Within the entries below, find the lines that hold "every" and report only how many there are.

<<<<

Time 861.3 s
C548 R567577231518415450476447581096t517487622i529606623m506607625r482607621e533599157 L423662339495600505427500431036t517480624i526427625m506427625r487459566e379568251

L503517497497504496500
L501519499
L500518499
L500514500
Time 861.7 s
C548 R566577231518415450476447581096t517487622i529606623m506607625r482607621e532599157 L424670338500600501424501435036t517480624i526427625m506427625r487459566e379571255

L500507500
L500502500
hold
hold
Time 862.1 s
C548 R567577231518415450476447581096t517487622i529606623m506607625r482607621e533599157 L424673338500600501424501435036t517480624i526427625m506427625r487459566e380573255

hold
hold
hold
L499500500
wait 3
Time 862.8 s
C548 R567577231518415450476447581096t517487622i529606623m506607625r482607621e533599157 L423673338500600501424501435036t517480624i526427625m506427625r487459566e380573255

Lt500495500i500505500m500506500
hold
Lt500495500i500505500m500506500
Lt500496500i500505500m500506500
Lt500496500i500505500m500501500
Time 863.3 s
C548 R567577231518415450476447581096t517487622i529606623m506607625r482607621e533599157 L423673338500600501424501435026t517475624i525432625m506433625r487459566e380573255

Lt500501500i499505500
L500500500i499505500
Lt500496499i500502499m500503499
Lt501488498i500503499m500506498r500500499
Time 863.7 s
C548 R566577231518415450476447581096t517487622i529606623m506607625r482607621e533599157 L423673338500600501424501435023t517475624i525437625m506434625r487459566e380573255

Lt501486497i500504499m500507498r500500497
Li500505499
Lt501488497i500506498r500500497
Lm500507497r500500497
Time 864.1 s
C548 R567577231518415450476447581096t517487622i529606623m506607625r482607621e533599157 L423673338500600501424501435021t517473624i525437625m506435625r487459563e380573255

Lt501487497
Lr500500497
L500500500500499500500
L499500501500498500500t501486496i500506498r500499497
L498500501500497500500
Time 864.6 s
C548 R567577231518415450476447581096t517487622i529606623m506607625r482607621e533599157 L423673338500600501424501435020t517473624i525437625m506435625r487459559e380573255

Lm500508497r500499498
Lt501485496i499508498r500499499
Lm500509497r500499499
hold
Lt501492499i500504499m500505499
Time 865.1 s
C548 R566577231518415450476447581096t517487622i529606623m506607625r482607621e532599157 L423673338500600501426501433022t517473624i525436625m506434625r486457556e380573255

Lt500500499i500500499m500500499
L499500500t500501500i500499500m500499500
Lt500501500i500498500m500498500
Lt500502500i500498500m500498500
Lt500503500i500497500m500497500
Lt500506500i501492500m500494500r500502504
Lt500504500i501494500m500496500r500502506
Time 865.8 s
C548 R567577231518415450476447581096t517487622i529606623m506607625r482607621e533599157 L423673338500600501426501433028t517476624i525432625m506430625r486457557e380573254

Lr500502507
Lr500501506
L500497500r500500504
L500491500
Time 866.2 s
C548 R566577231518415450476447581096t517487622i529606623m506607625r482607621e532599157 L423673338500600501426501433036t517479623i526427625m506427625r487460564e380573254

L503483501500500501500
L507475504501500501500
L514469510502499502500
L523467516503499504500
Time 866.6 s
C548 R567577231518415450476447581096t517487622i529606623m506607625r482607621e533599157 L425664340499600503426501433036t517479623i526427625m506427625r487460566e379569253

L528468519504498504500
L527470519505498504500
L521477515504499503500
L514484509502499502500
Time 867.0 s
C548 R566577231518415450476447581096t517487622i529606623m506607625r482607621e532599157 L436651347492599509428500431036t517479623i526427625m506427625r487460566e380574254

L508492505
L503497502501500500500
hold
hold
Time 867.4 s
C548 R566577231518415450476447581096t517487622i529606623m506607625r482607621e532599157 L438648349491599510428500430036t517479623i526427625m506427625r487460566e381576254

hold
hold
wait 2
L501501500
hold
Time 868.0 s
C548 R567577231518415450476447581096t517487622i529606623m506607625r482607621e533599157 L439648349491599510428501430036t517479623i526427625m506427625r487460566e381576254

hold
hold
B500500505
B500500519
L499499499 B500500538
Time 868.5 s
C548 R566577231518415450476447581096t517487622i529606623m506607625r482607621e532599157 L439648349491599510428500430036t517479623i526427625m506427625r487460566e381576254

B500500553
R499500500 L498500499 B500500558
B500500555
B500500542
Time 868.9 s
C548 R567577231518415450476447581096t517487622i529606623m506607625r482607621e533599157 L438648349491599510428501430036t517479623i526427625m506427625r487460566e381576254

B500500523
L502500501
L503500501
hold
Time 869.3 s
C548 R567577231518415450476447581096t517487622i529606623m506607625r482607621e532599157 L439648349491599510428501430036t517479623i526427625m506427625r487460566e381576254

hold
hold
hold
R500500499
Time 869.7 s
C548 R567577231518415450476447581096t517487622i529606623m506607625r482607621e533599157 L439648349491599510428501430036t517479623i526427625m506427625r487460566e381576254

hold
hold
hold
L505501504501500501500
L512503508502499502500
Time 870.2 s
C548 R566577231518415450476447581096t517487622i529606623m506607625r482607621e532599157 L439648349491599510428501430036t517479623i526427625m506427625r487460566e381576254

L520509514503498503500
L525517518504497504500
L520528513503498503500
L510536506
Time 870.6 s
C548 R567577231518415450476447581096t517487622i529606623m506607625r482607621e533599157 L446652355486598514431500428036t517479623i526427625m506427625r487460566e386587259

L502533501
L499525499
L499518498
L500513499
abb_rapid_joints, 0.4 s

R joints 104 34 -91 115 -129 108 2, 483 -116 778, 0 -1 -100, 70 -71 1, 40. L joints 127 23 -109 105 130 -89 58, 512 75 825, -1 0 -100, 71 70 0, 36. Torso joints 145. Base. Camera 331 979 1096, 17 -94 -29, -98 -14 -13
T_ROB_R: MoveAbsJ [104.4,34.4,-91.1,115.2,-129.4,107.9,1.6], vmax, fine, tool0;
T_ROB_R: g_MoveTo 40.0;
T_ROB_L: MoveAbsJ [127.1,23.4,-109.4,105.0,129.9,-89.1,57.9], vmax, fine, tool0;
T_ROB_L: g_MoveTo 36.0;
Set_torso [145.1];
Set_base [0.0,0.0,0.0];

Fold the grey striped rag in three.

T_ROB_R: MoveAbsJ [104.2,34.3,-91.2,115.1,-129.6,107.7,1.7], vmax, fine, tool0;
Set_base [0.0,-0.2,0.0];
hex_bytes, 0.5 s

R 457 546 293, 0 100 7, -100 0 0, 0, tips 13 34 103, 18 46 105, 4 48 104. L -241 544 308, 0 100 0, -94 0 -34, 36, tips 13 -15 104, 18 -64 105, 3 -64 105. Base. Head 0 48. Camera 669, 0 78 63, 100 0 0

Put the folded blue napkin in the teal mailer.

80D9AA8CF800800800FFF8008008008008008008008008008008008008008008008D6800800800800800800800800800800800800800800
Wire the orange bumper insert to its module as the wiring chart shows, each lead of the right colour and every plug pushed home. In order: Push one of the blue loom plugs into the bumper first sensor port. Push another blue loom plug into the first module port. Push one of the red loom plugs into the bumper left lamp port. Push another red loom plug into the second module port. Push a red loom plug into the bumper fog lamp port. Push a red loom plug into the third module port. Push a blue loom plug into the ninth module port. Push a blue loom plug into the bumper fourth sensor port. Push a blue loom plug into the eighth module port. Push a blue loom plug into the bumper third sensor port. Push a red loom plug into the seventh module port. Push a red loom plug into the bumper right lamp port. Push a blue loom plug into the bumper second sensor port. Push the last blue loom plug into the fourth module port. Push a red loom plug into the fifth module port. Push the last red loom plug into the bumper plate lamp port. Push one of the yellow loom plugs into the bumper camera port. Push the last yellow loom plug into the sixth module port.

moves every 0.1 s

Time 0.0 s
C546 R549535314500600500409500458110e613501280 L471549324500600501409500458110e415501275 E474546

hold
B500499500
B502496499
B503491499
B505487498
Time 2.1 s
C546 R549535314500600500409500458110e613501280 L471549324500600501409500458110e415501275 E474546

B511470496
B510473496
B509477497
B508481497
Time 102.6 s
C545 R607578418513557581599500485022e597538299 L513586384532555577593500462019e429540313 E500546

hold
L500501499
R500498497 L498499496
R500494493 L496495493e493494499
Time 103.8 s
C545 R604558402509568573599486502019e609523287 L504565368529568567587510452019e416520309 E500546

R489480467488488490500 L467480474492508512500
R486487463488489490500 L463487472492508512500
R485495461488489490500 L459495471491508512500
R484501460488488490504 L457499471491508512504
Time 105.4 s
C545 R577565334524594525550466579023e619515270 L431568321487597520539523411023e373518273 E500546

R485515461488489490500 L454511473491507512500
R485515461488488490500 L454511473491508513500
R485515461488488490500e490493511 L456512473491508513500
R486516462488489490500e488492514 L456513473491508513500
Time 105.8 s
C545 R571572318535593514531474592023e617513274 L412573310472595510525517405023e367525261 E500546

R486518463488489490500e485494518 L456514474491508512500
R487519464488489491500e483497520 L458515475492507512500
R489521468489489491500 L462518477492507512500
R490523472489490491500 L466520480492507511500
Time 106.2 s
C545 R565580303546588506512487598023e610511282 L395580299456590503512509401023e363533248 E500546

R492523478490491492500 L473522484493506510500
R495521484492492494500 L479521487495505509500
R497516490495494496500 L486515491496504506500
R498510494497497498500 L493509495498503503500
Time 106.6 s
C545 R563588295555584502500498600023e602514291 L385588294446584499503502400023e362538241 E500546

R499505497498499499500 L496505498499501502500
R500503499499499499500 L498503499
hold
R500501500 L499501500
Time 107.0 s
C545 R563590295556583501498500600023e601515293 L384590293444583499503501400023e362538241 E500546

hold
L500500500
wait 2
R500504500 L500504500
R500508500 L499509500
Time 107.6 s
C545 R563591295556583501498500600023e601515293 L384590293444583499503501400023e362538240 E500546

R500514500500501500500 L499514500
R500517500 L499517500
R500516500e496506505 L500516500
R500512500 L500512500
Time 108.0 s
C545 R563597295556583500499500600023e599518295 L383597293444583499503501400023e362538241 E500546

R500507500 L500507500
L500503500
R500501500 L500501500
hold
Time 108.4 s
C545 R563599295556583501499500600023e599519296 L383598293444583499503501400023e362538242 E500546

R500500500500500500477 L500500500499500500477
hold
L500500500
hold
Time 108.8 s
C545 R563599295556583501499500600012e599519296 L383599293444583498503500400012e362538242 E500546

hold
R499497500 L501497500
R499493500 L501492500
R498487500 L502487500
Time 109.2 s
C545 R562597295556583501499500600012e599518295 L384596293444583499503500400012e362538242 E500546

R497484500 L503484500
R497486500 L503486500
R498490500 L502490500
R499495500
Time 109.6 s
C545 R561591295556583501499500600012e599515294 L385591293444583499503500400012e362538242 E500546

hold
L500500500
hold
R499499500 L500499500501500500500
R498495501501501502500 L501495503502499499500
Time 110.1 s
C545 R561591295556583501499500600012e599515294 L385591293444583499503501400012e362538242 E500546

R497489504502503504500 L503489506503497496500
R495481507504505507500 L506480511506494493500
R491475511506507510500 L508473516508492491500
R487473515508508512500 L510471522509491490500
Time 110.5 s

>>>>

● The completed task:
2